Technically, we parse the KO TSV files for both MetaG and MetaT, standardize the KO IDs (Kxxxxx format), and calculate the following for each biosample:
- Number of MetaG KOs (n_metag_ko)
- Number of MetaT KOs (n_metat_ko)
- Number of shared KOs (n_shared_ko)
- Number unique to MetaG (n_metag_only)
- Number unique to MetaT (n_metat_only)
- Jaccard index
Additionally, we generate a stacked bar chart to visualize the comparison of shared and unique KOs for each biosample. We also create a violin plot or stacked bar chart to compare the distribution of shared KOs across different ecosystems.

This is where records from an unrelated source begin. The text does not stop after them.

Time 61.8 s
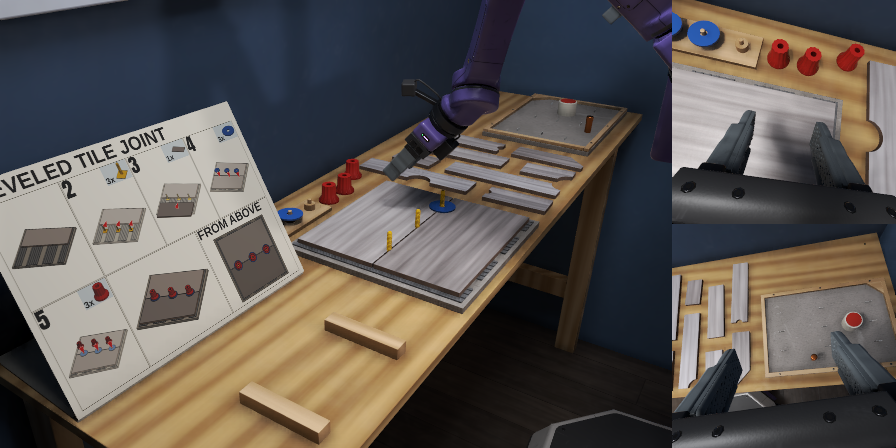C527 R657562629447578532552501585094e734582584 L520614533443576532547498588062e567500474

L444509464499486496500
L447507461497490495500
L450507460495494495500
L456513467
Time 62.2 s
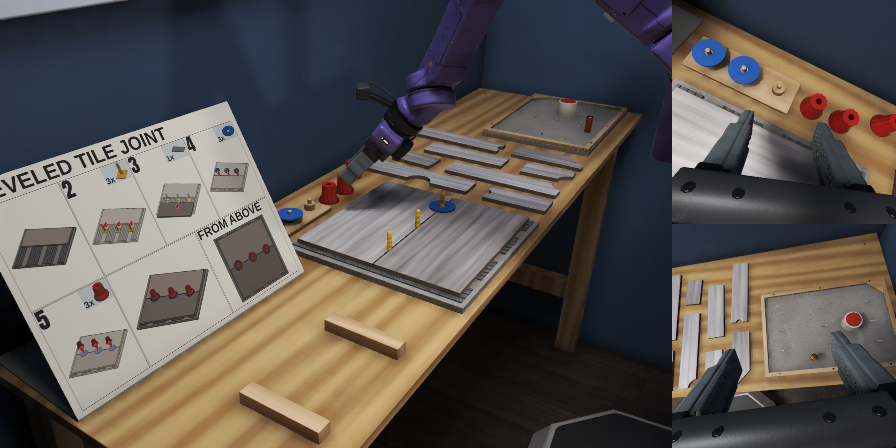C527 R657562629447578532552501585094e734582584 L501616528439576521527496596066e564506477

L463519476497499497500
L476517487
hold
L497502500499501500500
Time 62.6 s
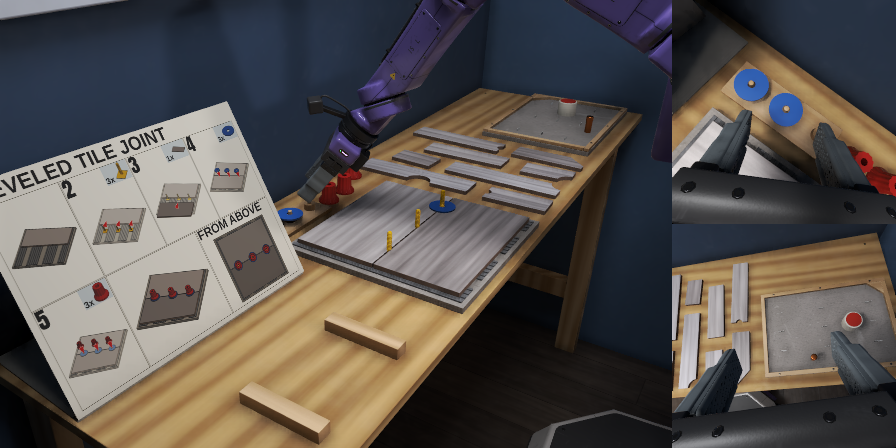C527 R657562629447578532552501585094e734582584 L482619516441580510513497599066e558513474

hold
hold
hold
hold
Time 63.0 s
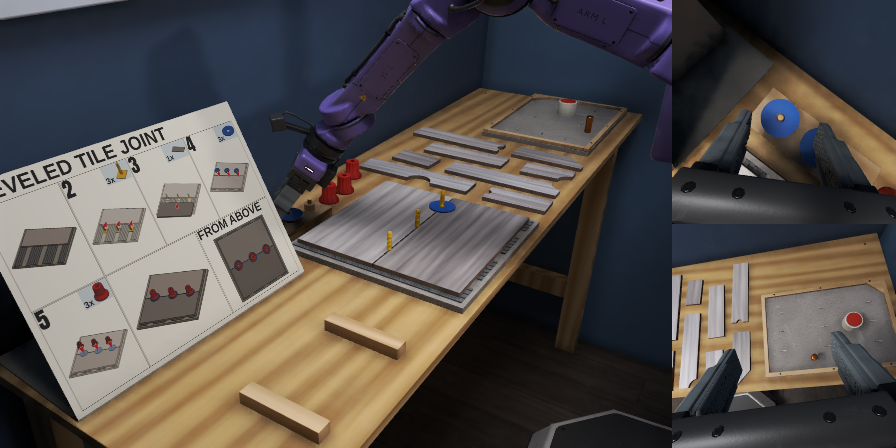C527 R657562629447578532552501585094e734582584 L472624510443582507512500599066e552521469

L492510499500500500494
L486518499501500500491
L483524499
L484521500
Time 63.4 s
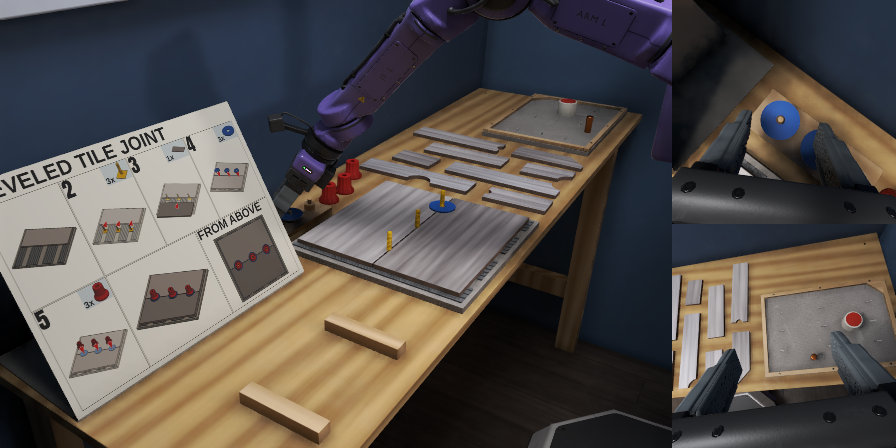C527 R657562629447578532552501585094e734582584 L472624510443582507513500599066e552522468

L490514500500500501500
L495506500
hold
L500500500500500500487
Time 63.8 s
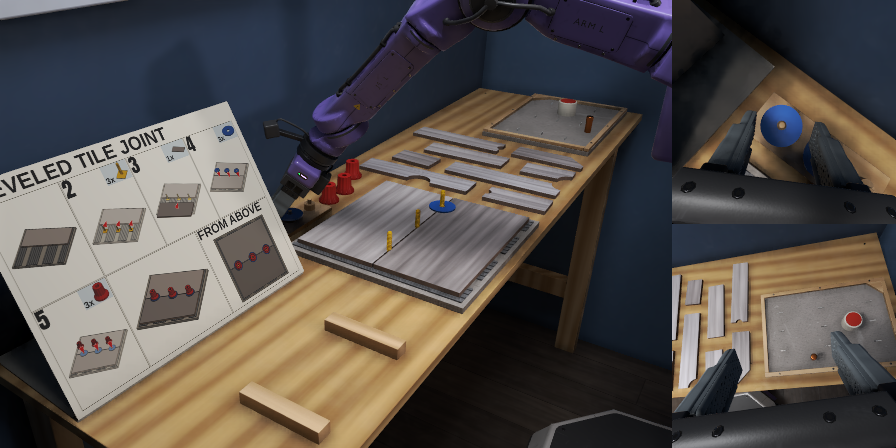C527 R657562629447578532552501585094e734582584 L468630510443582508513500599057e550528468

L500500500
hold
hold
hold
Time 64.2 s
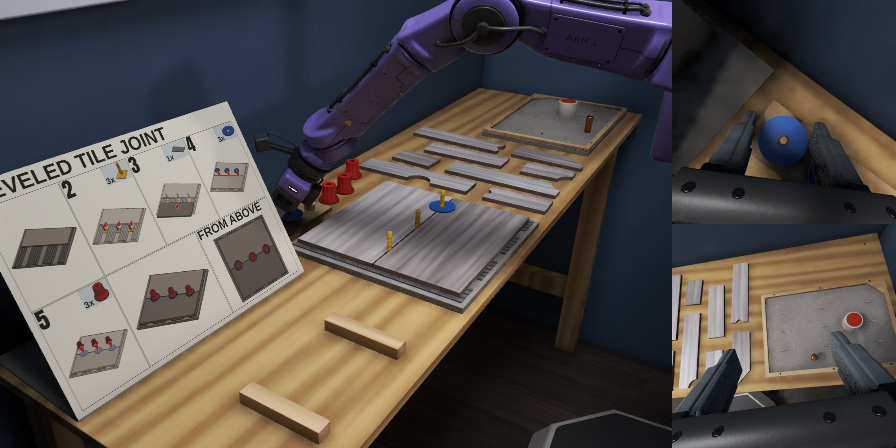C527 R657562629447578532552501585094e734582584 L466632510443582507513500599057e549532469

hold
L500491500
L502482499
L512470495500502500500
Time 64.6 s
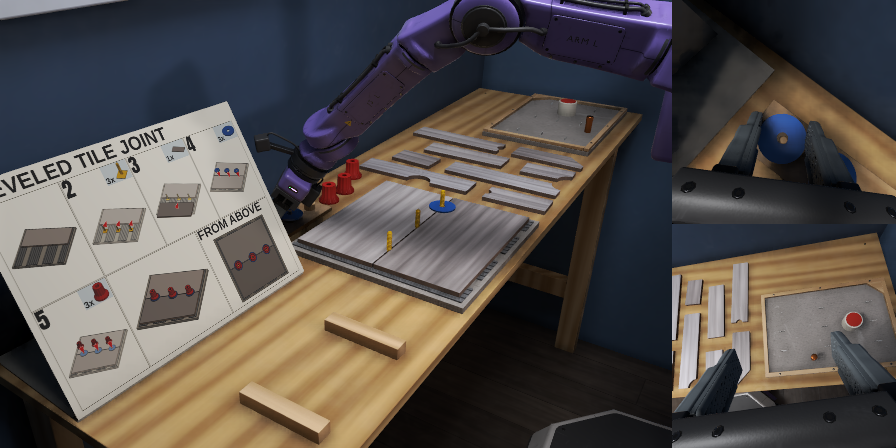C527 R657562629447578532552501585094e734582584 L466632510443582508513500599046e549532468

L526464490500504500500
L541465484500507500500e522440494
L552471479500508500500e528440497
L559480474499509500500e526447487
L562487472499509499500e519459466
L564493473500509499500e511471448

# Extract KO id like "K#####"
extract_ko_id <- function(x) {
if (!is.character(x)) return(NA_character_)
m <- str_extract(toupper(x), "K\\d{5}")
m
}
# Standardize a KO dataframe
standardize_ko_df <- function(df_ko) {
# Return an empty tibble if NULL or 0 rows
if (is.null(df_ko) || nrow(df_ko) == 0) {
print("KO dataframe is NULL or empty; returning empty tibble.")

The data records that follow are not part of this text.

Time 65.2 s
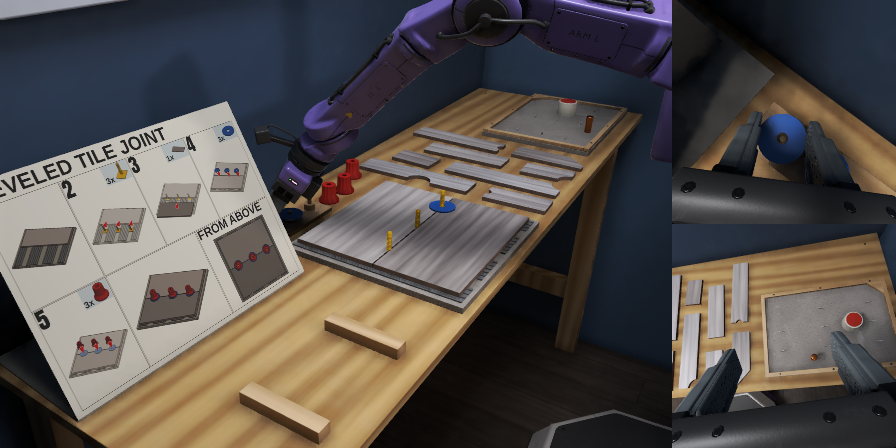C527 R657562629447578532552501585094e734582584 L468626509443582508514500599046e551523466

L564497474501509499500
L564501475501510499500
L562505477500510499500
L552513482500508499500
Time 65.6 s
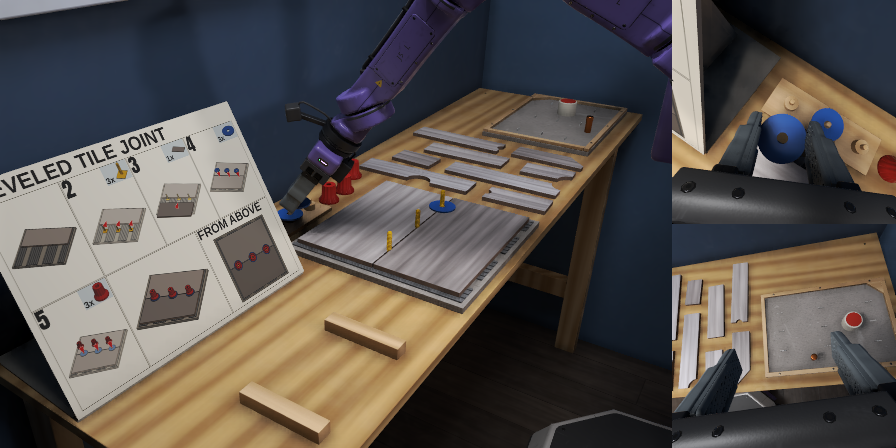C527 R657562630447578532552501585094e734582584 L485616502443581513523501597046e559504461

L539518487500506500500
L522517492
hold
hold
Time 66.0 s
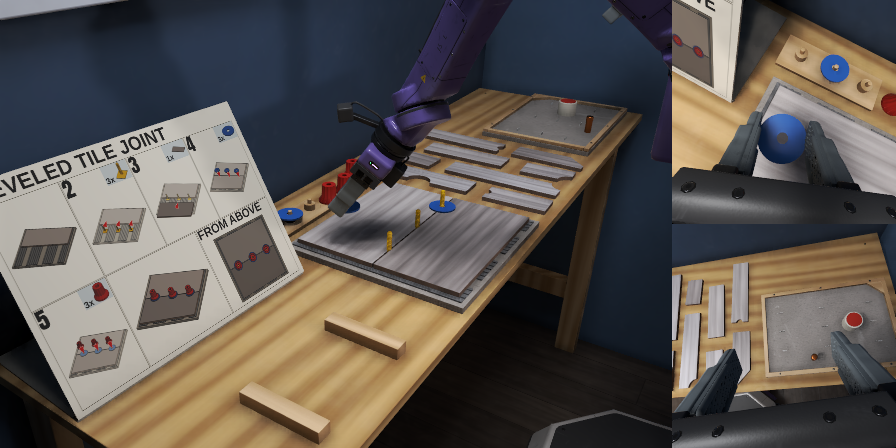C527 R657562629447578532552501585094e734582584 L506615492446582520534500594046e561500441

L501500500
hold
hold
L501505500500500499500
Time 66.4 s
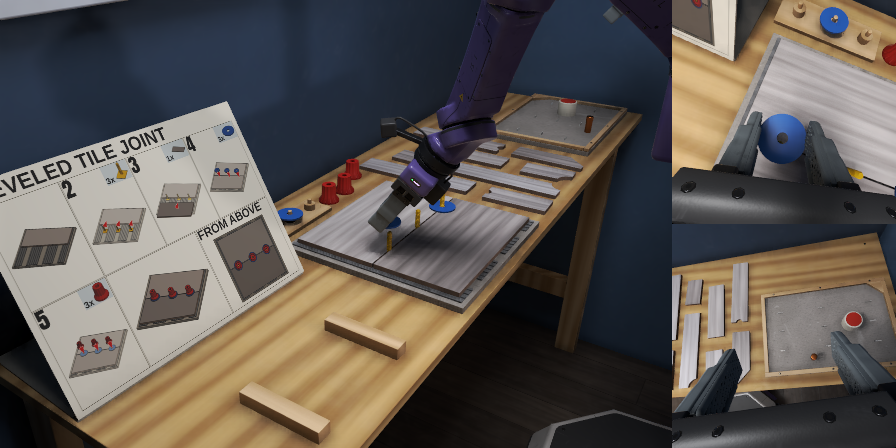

return(tibble(gene_id = character(), ko_id = character(), ko_term = character()))
}
needed <- c("gene_id", "ko_term")
missing_cols <- setdiff(needed, names(df_ko))

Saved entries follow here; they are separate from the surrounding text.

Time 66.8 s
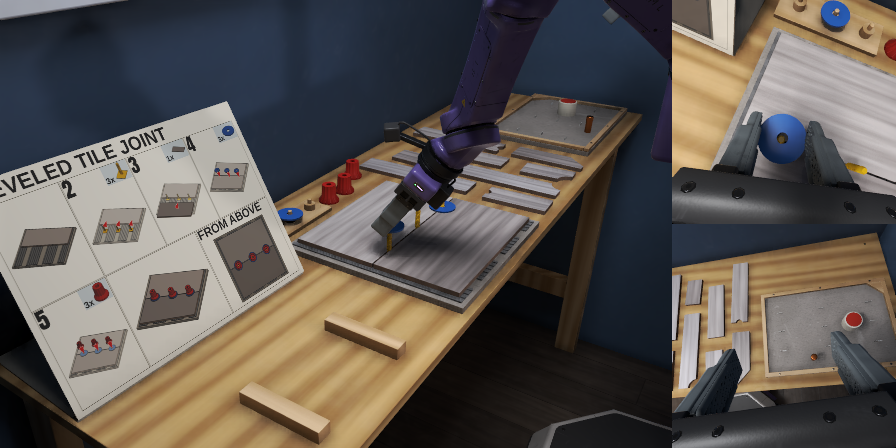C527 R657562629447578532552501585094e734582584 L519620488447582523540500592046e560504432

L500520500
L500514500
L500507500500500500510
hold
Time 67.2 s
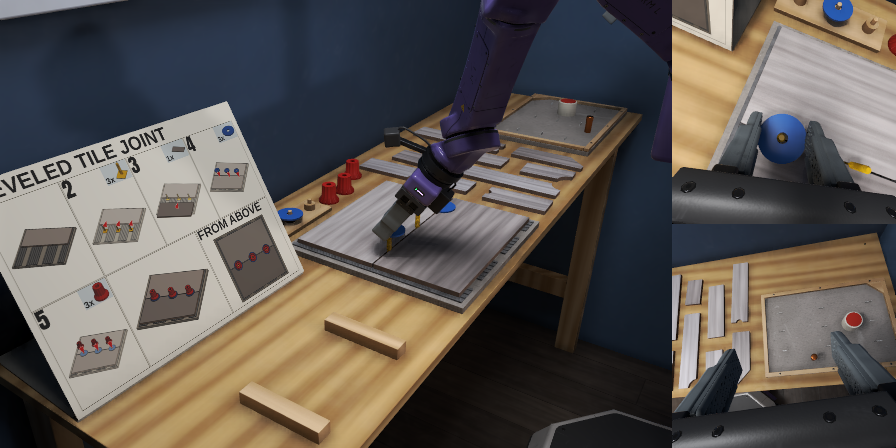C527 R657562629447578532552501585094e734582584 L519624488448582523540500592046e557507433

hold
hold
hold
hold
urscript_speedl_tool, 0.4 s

if (length(missing_cols) > 0) {
stop(sprintf("KO file missing required column(s): %s.", paste(missing_cols, collapse = ", ")))
}
out <- df_ko %>%
mutate(
ko_id = vapply(ko_term, extract_ko_id, FUN.VALUE = character(1)),
gene_id = as.character(.data$gene_id)
) %>%
filter(!is.na(ko_id)) %>%
select(gene_id, ko_id, ko_term) %>%
distinct()
out
}
# Returns:
# - ko_overlap_df: per-biosample overlap stats
# - total_ko_ids: deduped vector of all KO IDs seen (MetaG+MetaT)
# - ko_sets: named list[biosample_id] -> list(metag = <KO vec>, metat = <KO vec>)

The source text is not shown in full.